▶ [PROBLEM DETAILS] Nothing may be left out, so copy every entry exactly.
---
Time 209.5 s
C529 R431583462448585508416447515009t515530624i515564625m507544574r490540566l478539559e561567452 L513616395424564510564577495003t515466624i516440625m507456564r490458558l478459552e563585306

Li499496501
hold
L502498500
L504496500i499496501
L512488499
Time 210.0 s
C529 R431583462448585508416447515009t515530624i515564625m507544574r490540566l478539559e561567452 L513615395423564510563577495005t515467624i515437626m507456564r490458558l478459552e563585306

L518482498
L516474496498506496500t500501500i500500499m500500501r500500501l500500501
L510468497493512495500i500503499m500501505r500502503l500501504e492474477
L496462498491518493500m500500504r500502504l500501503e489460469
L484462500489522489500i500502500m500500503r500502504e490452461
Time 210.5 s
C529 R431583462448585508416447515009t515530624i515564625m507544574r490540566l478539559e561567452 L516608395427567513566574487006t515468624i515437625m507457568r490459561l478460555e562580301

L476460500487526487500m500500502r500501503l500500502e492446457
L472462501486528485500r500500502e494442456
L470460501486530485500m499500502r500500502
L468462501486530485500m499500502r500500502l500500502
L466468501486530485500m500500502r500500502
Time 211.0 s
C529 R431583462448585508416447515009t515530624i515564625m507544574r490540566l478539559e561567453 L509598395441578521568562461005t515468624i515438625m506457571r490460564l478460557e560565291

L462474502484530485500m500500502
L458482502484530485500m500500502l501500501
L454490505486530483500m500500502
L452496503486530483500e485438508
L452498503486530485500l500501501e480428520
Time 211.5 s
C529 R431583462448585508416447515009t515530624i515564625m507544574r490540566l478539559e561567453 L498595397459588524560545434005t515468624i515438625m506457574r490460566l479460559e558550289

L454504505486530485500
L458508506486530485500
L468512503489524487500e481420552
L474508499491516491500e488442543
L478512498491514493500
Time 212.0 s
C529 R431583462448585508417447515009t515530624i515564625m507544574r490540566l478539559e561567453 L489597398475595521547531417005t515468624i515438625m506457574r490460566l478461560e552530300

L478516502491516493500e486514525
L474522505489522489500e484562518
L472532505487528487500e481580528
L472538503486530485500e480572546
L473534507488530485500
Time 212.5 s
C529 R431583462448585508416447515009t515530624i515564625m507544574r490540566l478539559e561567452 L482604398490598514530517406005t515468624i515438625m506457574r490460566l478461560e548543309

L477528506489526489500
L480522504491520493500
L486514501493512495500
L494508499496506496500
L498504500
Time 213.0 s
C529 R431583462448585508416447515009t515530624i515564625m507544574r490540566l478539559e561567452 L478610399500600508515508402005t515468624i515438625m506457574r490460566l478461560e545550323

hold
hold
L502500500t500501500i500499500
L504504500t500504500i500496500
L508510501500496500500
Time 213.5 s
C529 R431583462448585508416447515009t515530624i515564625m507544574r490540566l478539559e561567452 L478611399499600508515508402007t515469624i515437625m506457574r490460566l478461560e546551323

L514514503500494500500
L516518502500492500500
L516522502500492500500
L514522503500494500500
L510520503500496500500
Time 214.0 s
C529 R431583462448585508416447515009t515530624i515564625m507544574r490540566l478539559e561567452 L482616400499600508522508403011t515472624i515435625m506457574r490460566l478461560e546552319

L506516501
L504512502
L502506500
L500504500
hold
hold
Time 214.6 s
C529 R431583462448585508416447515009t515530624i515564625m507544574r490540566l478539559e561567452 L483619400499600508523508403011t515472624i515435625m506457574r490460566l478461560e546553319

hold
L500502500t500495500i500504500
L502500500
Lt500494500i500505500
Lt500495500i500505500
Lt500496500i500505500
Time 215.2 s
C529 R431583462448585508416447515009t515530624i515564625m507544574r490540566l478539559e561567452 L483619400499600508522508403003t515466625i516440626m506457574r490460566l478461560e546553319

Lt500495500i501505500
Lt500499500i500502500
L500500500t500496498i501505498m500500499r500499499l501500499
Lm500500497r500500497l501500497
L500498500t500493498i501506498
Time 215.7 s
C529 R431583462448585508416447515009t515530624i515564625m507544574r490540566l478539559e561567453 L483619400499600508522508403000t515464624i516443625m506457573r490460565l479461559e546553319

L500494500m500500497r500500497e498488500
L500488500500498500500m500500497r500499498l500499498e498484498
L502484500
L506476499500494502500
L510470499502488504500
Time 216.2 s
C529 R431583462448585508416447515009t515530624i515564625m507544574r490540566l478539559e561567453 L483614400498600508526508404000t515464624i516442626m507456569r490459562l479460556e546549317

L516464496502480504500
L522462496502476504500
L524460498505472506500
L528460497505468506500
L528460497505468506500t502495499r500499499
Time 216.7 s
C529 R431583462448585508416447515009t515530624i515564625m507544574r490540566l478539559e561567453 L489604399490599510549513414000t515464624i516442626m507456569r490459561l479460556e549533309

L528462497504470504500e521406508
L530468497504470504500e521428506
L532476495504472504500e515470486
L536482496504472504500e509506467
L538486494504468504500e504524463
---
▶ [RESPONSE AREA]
Time 209.5 s
C529 R431583462448585508416447515009t515530624i515564625m507544574r490540566l478539559e561567452 L513616395424564510564577495003t515466624i516440625m507456564r490458558l478459552e563585306

Li499496501
hold
L502498500
L504496500i499496501
L512488499
Time 210.0 s
C529 R431583462448585508416447515009t515530624i515564625m507544574r490540566l478539559e561567452 L513615395423564510563577495005t515467624i515437626m507456564r490458558l478459552e563585306

L518482498
L516474496498506496500t500501500i500500499m500500501r500500501l500500501
L510468497493512495500i500503499m500501505r500502503l500501504e492474477
L496462498491518493500m500500504r500502504l500501503e489460469
L484462500489522489500i500502500m500500503r500502504e490452461
Time 210.5 s
C529 R431583462448585508416447515009t515530624i515564625m507544574r490540566l478539559e561567452 L516608395427567513566574487006t515468624i515437625m507457568r490459561l478460555e562580301

L476460500487526487500m500500502r500501503l500500502e492446457
L472462501486528485500r500500502e494442456
L470460501486530485500m499500502r500500502
L468462501486530485500m499500502r500500502l500500502
L466468501486530485500m500500502r500500502
Time 211.0 s
C529 R431583462448585508416447515009t515530624i515564625m507544574r490540566l478539559e561567453 L509598395441578521568562461005t515468624i515438625m506457571r490460564l478460557e560565291

L462474502484530485500m500500502
L458482502484530485500m500500502l501500501
L454490505486530483500m500500502
L452496503486530483500e485438508
L452498503486530485500l500501501e480428520
Time 211.5 s
C529 R431583462448585508416447515009t515530624i515564625m507544574r490540566l478539559e561567453 L498595397459588524560545434005t515468624i515438625m506457574r490460566l479460559e558550289

L454504505486530485500
L458508506486530485500
L468512503489524487500e481420552
L474508499491516491500e488442543
L478512498491514493500
Time 212.0 s
C529 R431583462448585508417447515009t515530624i515564625m507544574r490540566l478539559e561567453 L489597398475595521547531417005t515468624i515438625m506457574r490460566l478461560e552530300

L478516502491516493500e486514525
L474522505489522489500e484562518
L472532505487528487500e481580528
L472538503486530485500e480572546
L473534507488530485500
Time 212.5 s
C529 R431583462448585508416447515009t515530624i515564625m507544574r490540566l478539559e561567452 L482604398490598514530517406005t515468624i515438625m506457574r490460566l478461560e548543309

L477528506489526489500
L480522504491520493500
L486514501493512495500
L494508499496506496500
L498504500
Time 213.0 s
C529 R431583462448585508416447515009t515530624i515564625m507544574r490540566l478539559e561567452 L478610399500600508515508402005t515468624i515438625m506457574r490460566l478461560e545550323

hold
hold
L502500500t500501500i500499500
L504504500t500504500i500496500
L508510501500496500500
Time 213.5 s
C529 R431583462448585508416447515009t515530624i515564625m507544574r490540566l478539559e561567452 L478611399499600508515508402007t515469624i515437625m506457574r490460566l478461560e546551323

L514514503500494500500
L516518502500492500500
L516522502500492500500
L514522503500494500500
L510520503500496500500
Time 214.0 s
C529 R431583462448585508416447515009t515530624i515564625m507544574r490540566l478539559e561567452 L482616400499600508522508403011t515472624i515435625m506457574r490460566l478461560e546552319

L506516501
L504512502
L502506500
L500504500
hold
hold
Time 214.6 s
C529 R431583462448585508416447515009t515530624i515564625m507544574r490540566l478539559e561567452 L483619400499600508523508403011t515472624i515435625m506457574r490460566l478461560e546553319

hold
L500502500t500495500i500504500
L502500500
Lt500494500i500505500
Lt500495500i500505500
Lt500496500i500505500
Time 215.2 s
C529 R431583462448585508416447515009t515530624i515564625m507544574r490540566l478539559e561567452 L483619400499600508522508403003t515466625i516440626m506457574r490460566l478461560e546553319

Lt500495500i501505500
Lt500499500i500502500
L500500500t500496498i501505498m500500499r500499499l501500499
Lm500500497r500500497l501500497
L500498500t500493498i501506498
Time 215.7 s
C529 R431583462448585508416447515009t515530624i515564625m507544574r490540566l478539559e561567453 L483619400499600508522508403000t515464624i516443625m506457573r490460565l479461559e546553319

L500494500m500500497r500500497e498488500
L500488500500498500500m500500497r500499498l500499498e498484498
L502484500
L506476499500494502500
L510470499502488504500
Time 216.2 s
C529 R431583462448585508416447515009t515530624i515564625m507544574r490540566l478539559e561567453 L483614400498600508526508404000t515464624i516442626m507456569r490459562l479460556e546549317

L516464496502480504500
L522462496502476504500
L524460498505472506500
L528460497505468506500
L528460497505468506500t502495499r500499499
Time 216.7 s
C529 R431583462448585508416447515009t515530624i515564625m507544574r490540566l478539559e561567453 L489604399490599510549513414000t515464624i516442626m507456569r490459561l479460556e549533309

L528462497504470504500e521406508
L530468497504470504500e521428506
L532476495504472504500e515470486
L536482496504472504500e509506467
L538486494504468504500e504524463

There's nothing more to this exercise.